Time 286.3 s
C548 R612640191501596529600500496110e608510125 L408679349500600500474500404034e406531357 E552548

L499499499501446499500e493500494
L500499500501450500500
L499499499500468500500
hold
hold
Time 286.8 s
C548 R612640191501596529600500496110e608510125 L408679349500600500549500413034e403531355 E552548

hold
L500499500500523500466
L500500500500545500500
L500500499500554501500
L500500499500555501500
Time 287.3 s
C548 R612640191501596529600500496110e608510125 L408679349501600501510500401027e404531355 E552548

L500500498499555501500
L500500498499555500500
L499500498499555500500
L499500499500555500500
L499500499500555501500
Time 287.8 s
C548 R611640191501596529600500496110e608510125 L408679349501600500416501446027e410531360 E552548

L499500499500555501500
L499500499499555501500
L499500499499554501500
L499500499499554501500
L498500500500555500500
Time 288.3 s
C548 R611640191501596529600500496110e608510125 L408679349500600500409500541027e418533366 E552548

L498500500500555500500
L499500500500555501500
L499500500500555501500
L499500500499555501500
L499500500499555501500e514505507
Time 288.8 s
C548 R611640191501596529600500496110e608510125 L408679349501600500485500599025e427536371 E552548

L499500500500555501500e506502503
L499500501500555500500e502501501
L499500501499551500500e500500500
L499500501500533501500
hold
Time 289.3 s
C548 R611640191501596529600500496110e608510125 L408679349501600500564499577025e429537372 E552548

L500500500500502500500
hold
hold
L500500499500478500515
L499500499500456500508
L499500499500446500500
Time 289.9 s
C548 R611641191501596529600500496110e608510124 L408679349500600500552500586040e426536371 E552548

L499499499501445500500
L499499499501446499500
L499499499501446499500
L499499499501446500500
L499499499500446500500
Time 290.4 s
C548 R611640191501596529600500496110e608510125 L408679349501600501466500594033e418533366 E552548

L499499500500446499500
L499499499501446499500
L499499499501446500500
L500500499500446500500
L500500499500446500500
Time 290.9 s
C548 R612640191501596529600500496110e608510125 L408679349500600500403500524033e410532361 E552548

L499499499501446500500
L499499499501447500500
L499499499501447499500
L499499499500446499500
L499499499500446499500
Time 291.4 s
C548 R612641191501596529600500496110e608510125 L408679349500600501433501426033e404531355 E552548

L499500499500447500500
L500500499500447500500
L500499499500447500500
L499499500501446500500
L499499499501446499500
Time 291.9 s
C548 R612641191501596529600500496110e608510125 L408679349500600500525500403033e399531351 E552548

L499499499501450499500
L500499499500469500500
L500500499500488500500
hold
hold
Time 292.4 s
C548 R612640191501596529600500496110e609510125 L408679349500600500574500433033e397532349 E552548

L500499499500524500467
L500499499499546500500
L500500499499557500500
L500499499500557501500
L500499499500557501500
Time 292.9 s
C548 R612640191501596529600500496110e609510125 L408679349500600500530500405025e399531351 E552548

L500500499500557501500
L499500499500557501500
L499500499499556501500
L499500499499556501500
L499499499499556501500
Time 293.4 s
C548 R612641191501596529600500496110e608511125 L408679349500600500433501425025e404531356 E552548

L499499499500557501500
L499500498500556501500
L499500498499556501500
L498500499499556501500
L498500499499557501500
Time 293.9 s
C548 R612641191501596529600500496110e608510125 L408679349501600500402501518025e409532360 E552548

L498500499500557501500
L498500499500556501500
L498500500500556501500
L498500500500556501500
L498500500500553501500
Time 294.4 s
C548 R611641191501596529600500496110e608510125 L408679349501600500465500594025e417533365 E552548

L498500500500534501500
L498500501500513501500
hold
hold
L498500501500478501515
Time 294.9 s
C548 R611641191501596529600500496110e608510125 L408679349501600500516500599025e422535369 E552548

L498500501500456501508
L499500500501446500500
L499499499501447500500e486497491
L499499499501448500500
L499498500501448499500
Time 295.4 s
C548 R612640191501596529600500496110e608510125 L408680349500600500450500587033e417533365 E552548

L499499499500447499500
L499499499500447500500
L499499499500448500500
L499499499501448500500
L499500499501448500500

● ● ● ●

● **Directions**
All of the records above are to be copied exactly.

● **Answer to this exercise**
Time 286.3 s
C548 R612640191501596529600500496110e608510125 L408679349500600500474500404034e406531357 E552548

L499499499501446499500e493500494
L500499500501450500500
L499499499500468500500
hold
hold
Time 286.8 s
C548 R612640191501596529600500496110e608510125 L408679349500600500549500413034e403531355 E552548

hold
L500499500500523500466
L500500500500545500500
L500500499500554501500
L500500499500555501500
Time 287.3 s
C548 R612640191501596529600500496110e608510125 L408679349501600501510500401027e404531355 E552548

L500500498499555501500
L500500498499555500500
L499500498499555500500
L499500499500555500500
L499500499500555501500
Time 287.8 s
C548 R611640191501596529600500496110e608510125 L408679349501600500416501446027e410531360 E552548

L499500499500555501500
L499500499499555501500
L499500499499554501500
L499500499499554501500
L498500500500555500500
Time 288.3 s
C548 R611640191501596529600500496110e608510125 L408679349500600500409500541027e418533366 E552548

L498500500500555500500
L499500500500555501500
L499500500500555501500
L499500500499555501500
L499500500499555501500e514505507
Time 288.8 s
C548 R611640191501596529600500496110e608510125 L408679349501600500485500599025e427536371 E552548

L499500500500555501500e506502503
L499500501500555500500e502501501
L499500501499551500500e500500500
L499500501500533501500
hold
Time 289.3 s
C548 R611640191501596529600500496110e608510125 L408679349501600500564499577025e429537372 E552548

L500500500500502500500
hold
hold
L500500499500478500515
L499500499500456500508
L499500499500446500500
Time 289.9 s
C548 R611641191501596529600500496110e608510124 L408679349500600500552500586040e426536371 E552548

L499499499501445500500
L499499499501446499500
L499499499501446499500
L499499499501446500500
L499499499500446500500
Time 290.4 s
C548 R611640191501596529600500496110e608510125 L408679349501600501466500594033e418533366 E552548

L499499500500446499500
L499499499501446499500
L499499499501446500500
L500500499500446500500
L500500499500446500500
Time 290.9 s
C548 R612640191501596529600500496110e608510125 L408679349500600500403500524033e410532361 E552548

L499499499501446500500
L499499499501447500500
L499499499501447499500
L499499499500446499500
L499499499500446499500
Time 291.4 s
C548 R612641191501596529600500496110e608510125 L408679349500600501433501426033e404531355 E552548

L499500499500447500500
L500500499500447500500
L500499499500447500500
L499499500501446500500
L499499499501446499500
Time 291.9 s
C548 R612641191501596529600500496110e608510125 L408679349500600500525500403033e399531351 E552548

L499499499501450499500
L500499499500469500500
L500500499500488500500
hold
hold
Time 292.4 s
C548 R612640191501596529600500496110e609510125 L408679349500600500574500433033e397532349 E552548

L500499499500524500467
L500499499499546500500
L500500499499557500500
L500499499500557501500
L500499499500557501500
Time 292.9 s
C548 R612640191501596529600500496110e609510125 L408679349500600500530500405025e399531351 E552548

L500500499500557501500
L499500499500557501500
L499500499499556501500
L499500499499556501500
L499499499499556501500
Time 293.4 s
C548 R612641191501596529600500496110e608511125 L408679349500600500433501425025e404531356 E552548

L499499499500557501500
L499500498500556501500
L499500498499556501500
L498500499499556501500
L498500499499557501500
Time 293.9 s
C548 R612641191501596529600500496110e608510125 L408679349501600500402501518025e409532360 E552548

L498500499500557501500
L498500499500556501500
L498500500500556501500
L498500500500556501500
L498500500500553501500
Time 294.4 s
C548 R611641191501596529600500496110e608510125 L408679349501600500465500594025e417533365 E552548

L498500500500534501500
L498500501500513501500
hold
hold
L498500501500478501515
Time 294.9 s
C548 R611641191501596529600500496110e608510125 L408679349501600500516500599025e422535369 E552548

L498500501500456501508
L499500500501446500500
L499499499501447500500e486497491
L499499499501448500500
L499498500501448499500
Time 295.4 s
C548 R612640191501596529600500496110e608510125 L408680349500600500450500587033e417533365 E552548

L499499499500447499500
L499499499500447500500
L499499499500448500500
L499499499501448500500
L499500499501448500500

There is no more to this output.